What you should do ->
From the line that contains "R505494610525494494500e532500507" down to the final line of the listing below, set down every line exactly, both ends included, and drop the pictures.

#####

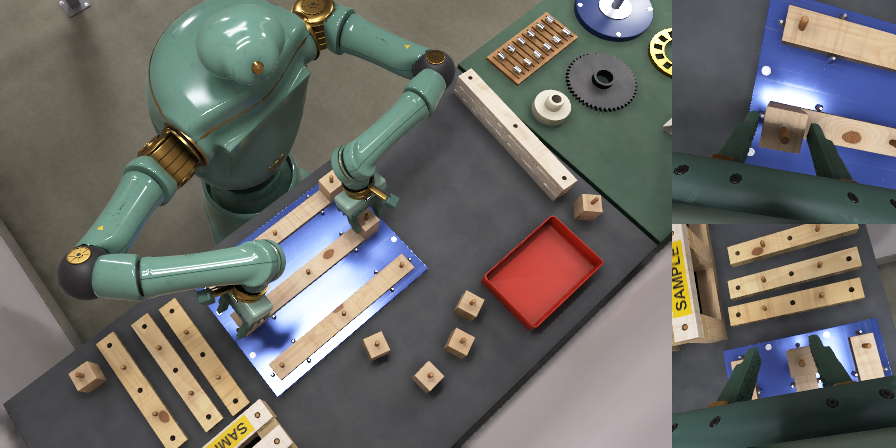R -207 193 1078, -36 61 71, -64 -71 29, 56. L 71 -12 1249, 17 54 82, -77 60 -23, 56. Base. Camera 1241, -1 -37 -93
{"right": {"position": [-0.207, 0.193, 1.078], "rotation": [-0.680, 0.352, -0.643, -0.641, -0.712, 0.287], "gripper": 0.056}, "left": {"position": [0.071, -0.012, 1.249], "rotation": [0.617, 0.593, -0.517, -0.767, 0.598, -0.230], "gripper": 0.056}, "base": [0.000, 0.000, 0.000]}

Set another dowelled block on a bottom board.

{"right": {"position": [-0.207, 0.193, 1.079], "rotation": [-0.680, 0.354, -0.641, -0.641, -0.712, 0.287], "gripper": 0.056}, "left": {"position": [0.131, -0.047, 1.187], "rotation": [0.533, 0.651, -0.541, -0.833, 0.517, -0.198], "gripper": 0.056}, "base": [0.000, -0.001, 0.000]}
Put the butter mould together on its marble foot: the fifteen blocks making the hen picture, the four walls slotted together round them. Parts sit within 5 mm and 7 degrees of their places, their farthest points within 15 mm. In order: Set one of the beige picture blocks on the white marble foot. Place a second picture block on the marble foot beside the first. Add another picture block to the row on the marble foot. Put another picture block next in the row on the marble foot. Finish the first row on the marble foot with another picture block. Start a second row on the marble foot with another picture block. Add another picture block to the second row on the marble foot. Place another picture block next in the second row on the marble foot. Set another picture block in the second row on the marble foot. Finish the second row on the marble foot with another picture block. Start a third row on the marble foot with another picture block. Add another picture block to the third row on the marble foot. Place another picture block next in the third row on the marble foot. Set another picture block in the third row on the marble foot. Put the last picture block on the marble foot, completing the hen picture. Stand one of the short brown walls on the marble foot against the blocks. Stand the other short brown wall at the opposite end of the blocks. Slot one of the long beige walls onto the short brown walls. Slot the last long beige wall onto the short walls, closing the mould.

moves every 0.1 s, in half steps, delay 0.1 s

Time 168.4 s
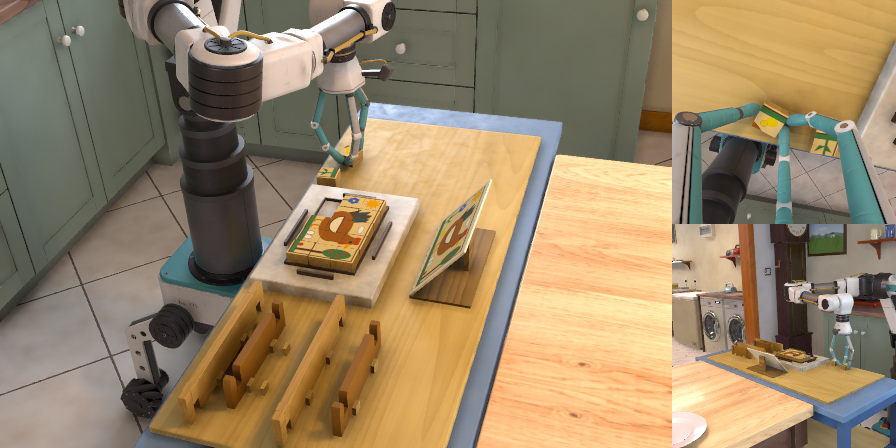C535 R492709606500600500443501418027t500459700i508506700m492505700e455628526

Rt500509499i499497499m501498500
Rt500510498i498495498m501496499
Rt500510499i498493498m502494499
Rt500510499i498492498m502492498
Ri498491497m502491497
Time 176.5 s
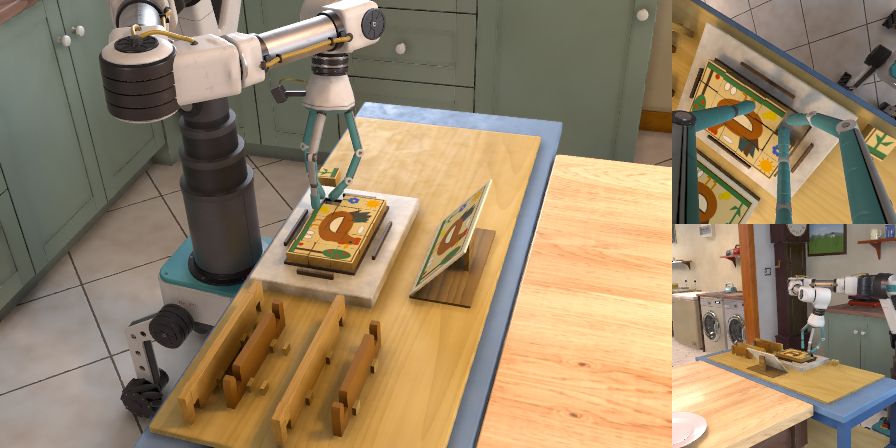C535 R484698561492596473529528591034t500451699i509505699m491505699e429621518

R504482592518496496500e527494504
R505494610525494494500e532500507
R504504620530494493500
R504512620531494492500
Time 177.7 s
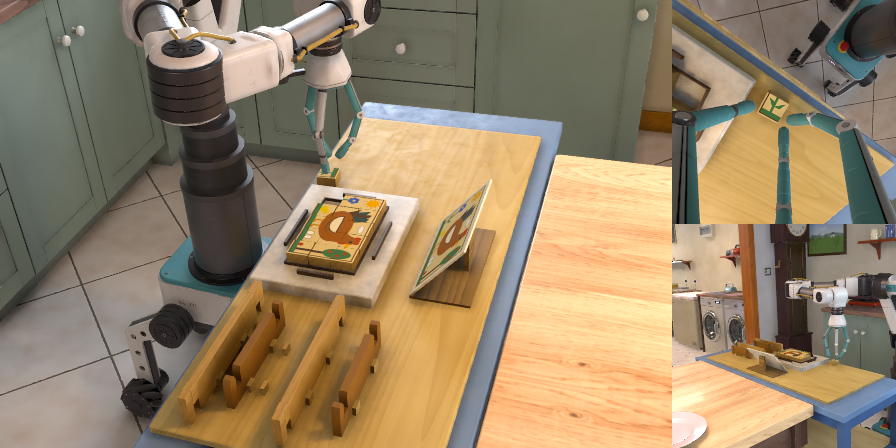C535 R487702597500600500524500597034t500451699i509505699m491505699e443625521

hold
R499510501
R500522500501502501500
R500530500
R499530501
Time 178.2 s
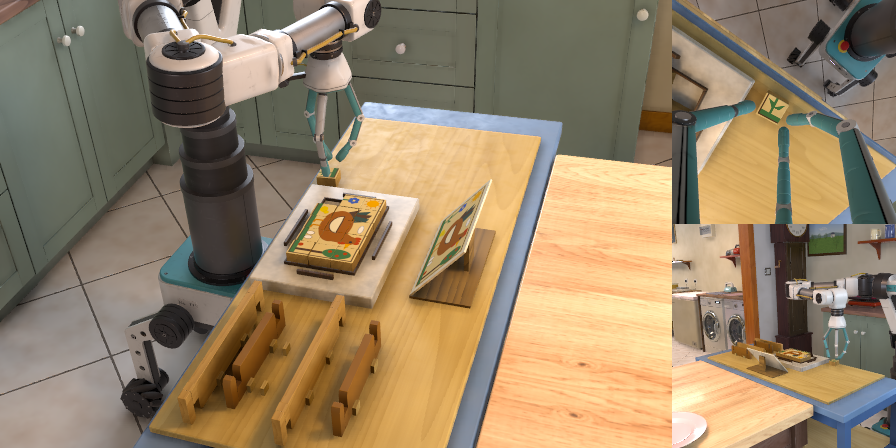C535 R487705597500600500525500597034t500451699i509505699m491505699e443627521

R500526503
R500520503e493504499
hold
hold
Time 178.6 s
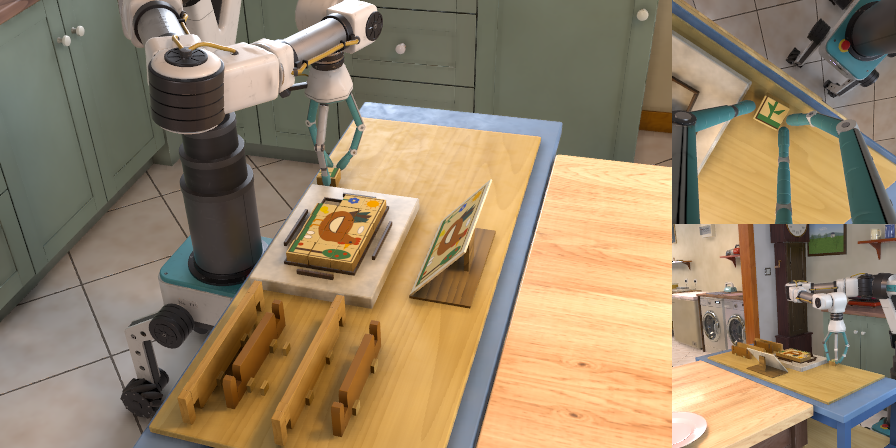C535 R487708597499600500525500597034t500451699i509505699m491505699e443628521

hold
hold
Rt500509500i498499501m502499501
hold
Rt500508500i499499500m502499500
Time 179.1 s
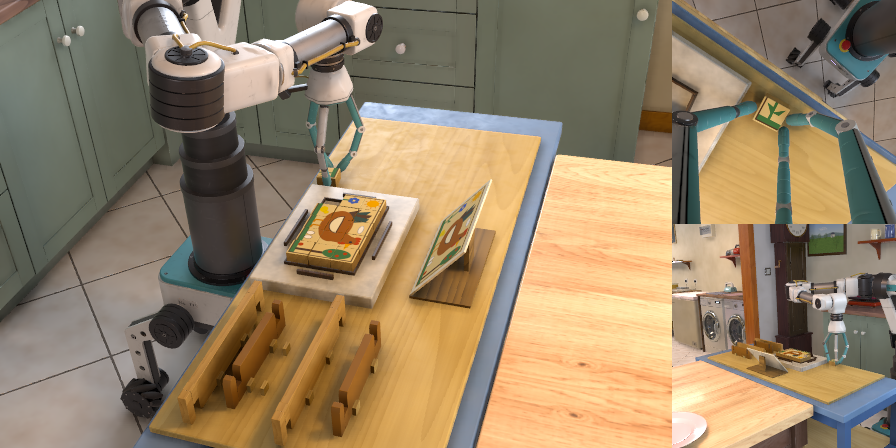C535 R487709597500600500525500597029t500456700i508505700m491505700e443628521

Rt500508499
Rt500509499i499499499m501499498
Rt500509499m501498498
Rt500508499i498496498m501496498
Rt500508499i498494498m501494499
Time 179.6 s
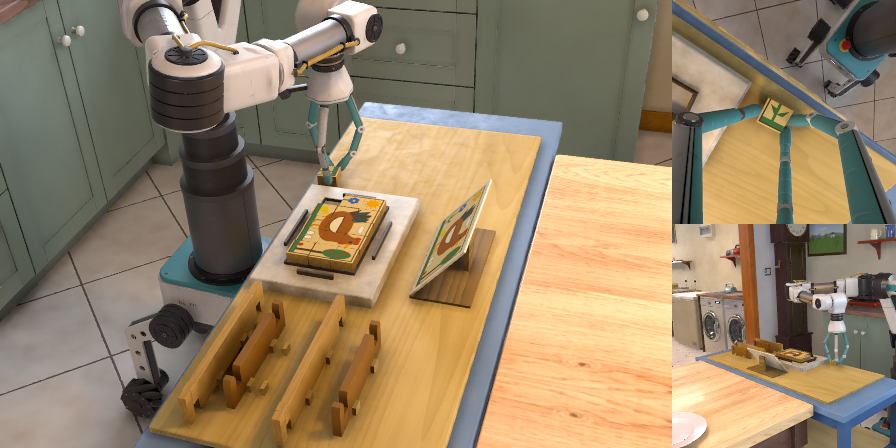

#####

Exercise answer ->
R505494610525494494500e532500507
R504504620530494493500
R504512620531494492500
Time 177.7 s
C535 R487702597500600500524500597034t500451699i509505699m491505699e443625521

hold
R499510501
R500522500501502501500
R500530500
R499530501
Time 178.2 s
C535 R487705597500600500525500597034t500451699i509505699m491505699e443627521

R500526503
R500520503e493504499
hold
hold
Time 178.6 s
C535 R487708597499600500525500597034t500451699i509505699m491505699e443628521

hold
hold
Rt500509500i498499501m502499501
hold
Rt500508500i499499500m502499500
Time 179.1 s
C535 R487709597500600500525500597029t500456700i508505700m491505700e443628521

Rt500508499
Rt500509499i499499499m501499498
Rt500509499m501498498
Rt500508499i498496498m501496498
Rt500508499i498494498m501494499
Time 179.6 s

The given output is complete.